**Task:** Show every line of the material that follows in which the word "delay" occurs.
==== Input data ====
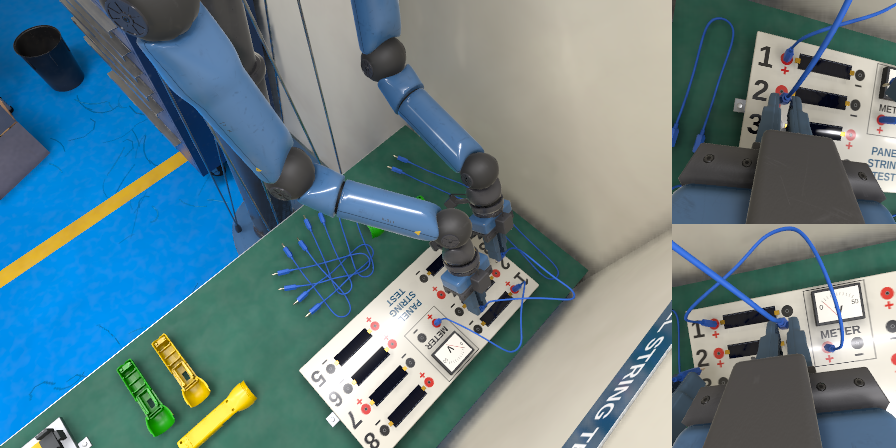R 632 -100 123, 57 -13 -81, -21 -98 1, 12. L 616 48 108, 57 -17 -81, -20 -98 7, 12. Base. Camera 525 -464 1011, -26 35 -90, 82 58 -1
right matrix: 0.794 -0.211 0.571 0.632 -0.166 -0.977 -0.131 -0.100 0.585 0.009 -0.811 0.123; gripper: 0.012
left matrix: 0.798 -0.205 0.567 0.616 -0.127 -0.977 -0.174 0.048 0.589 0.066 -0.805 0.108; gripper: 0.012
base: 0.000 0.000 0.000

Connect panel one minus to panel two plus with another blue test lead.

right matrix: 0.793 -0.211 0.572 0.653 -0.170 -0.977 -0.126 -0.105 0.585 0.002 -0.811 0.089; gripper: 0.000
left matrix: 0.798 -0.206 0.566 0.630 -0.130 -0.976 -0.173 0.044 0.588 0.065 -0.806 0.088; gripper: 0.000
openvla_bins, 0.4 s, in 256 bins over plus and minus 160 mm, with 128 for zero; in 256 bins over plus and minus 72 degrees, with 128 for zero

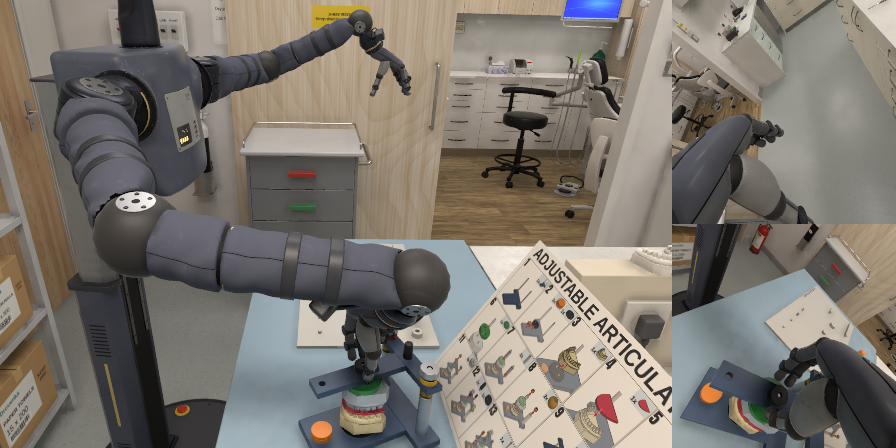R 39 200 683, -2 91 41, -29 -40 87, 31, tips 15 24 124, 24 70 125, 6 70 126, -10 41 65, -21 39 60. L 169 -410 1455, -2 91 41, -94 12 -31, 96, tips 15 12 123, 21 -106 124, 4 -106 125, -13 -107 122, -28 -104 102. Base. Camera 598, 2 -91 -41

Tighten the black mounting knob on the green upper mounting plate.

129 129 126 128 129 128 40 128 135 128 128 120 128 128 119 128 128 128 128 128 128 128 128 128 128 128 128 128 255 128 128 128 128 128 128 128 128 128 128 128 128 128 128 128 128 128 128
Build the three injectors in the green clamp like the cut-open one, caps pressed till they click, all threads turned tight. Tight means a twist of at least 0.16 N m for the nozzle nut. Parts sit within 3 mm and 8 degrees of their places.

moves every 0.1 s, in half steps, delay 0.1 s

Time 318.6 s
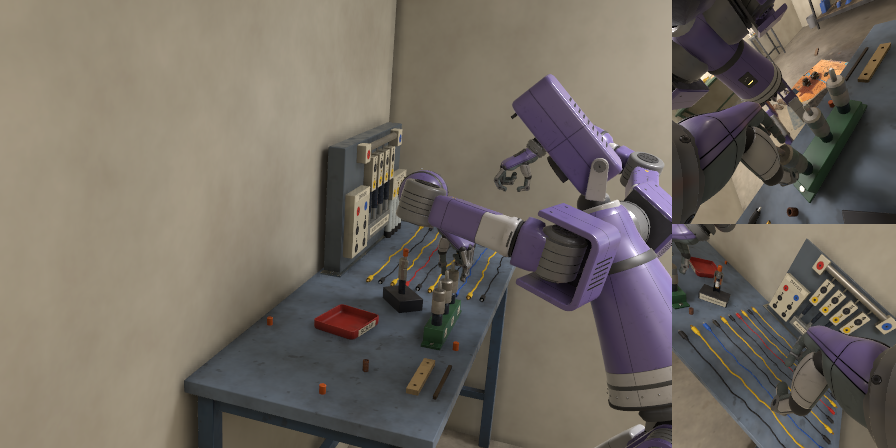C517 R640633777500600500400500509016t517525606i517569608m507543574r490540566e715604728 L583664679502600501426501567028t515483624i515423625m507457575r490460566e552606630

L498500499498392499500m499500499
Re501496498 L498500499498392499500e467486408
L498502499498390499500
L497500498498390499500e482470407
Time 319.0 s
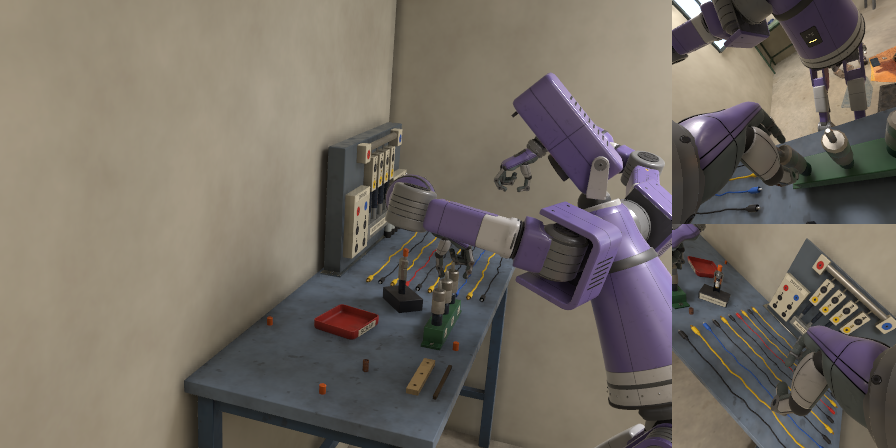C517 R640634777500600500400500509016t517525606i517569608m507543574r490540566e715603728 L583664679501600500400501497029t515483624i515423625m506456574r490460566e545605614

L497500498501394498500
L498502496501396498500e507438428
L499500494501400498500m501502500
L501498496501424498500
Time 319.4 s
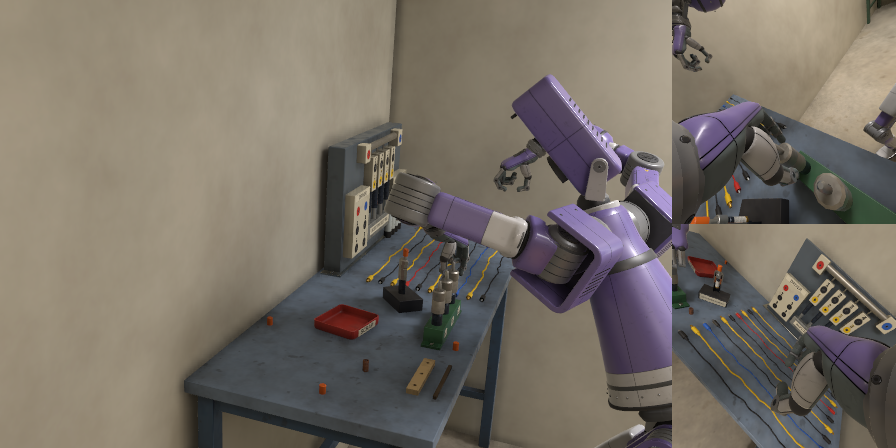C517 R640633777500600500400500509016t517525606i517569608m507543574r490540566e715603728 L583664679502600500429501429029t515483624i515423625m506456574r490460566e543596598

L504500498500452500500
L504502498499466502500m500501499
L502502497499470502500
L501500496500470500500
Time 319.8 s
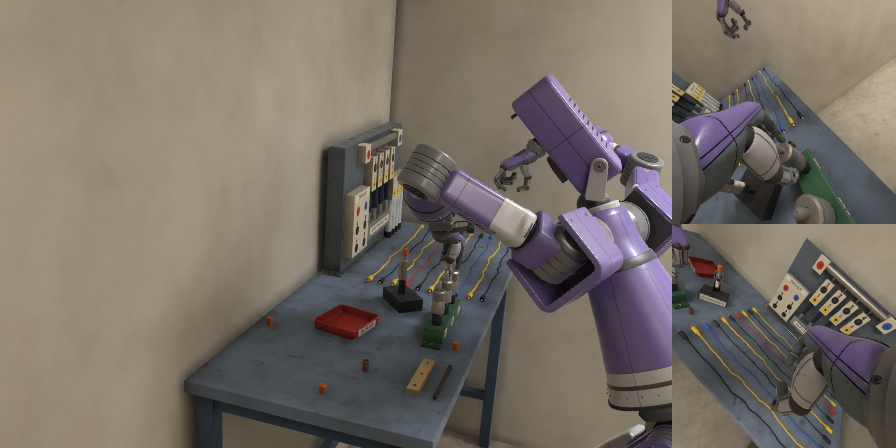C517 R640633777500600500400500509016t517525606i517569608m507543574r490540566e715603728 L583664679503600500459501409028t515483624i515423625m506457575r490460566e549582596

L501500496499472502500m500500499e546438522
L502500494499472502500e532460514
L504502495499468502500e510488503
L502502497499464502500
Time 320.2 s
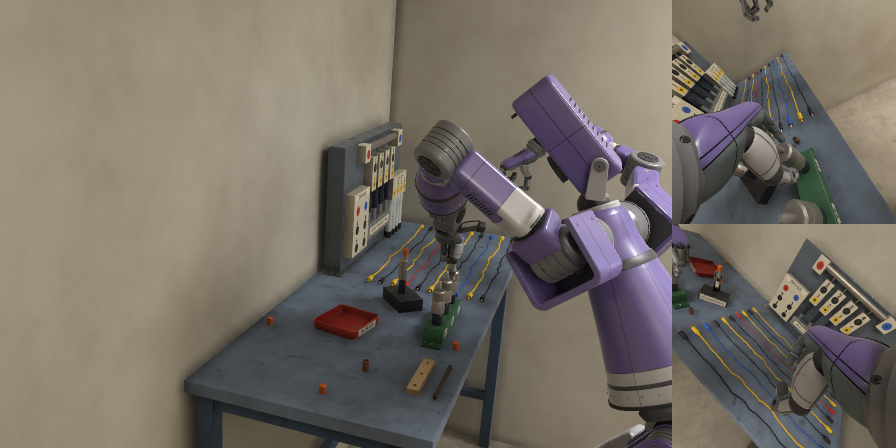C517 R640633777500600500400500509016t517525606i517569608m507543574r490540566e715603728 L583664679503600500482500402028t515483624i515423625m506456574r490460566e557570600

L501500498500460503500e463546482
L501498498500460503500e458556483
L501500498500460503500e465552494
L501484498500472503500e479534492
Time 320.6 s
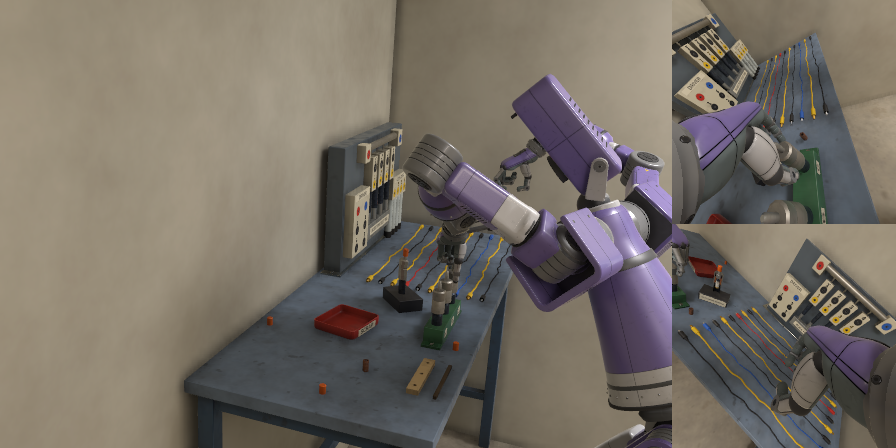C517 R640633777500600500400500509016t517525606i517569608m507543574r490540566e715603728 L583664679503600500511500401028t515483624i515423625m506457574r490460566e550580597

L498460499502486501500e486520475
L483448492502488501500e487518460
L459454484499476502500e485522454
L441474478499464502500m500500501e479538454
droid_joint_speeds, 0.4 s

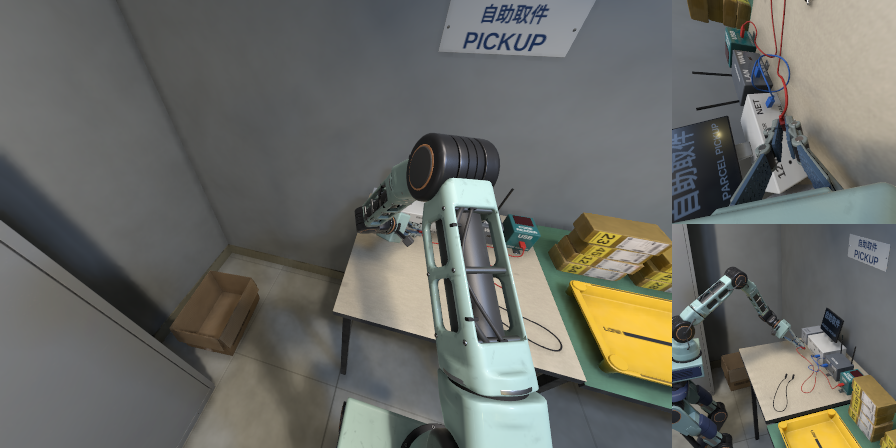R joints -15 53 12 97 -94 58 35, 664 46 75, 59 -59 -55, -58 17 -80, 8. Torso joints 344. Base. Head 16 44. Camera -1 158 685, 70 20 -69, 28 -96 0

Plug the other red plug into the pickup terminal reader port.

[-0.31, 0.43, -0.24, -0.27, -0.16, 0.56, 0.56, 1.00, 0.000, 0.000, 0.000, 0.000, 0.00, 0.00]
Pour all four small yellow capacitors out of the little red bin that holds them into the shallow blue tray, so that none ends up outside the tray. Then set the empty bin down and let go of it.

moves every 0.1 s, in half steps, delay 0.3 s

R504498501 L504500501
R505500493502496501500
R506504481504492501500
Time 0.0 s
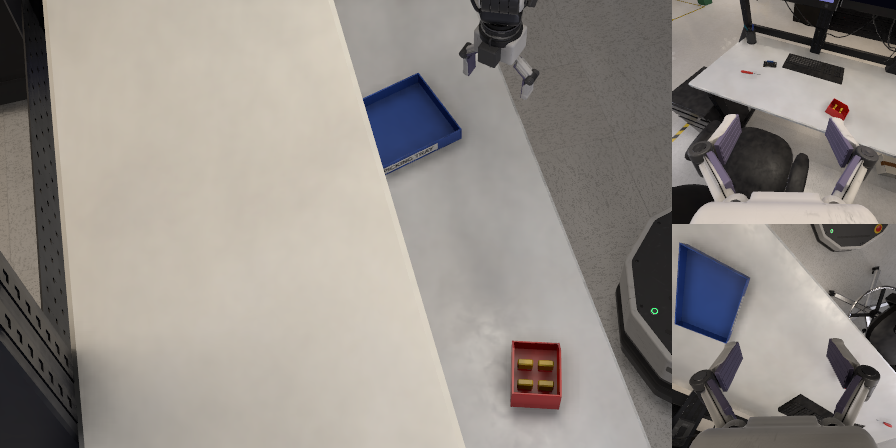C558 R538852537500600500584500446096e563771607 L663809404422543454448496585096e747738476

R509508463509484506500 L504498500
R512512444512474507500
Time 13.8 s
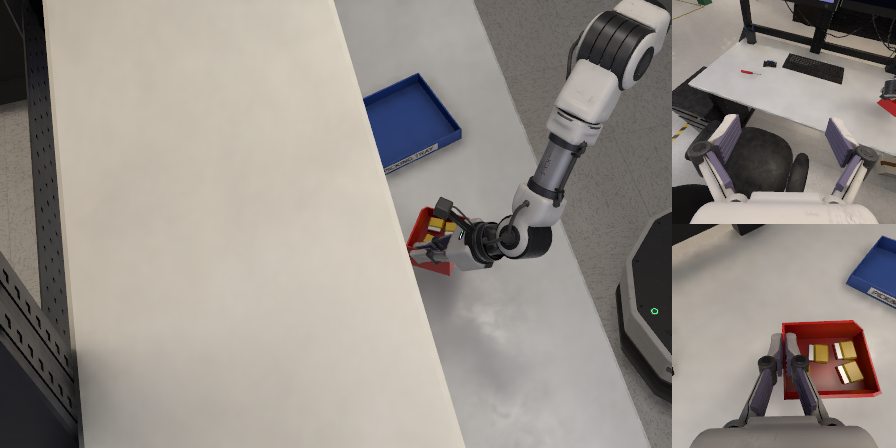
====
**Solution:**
moves every 0.1 s, in half steps, delay 0.1 s
moves every 0.1 s, in half steps, delay 0.3 s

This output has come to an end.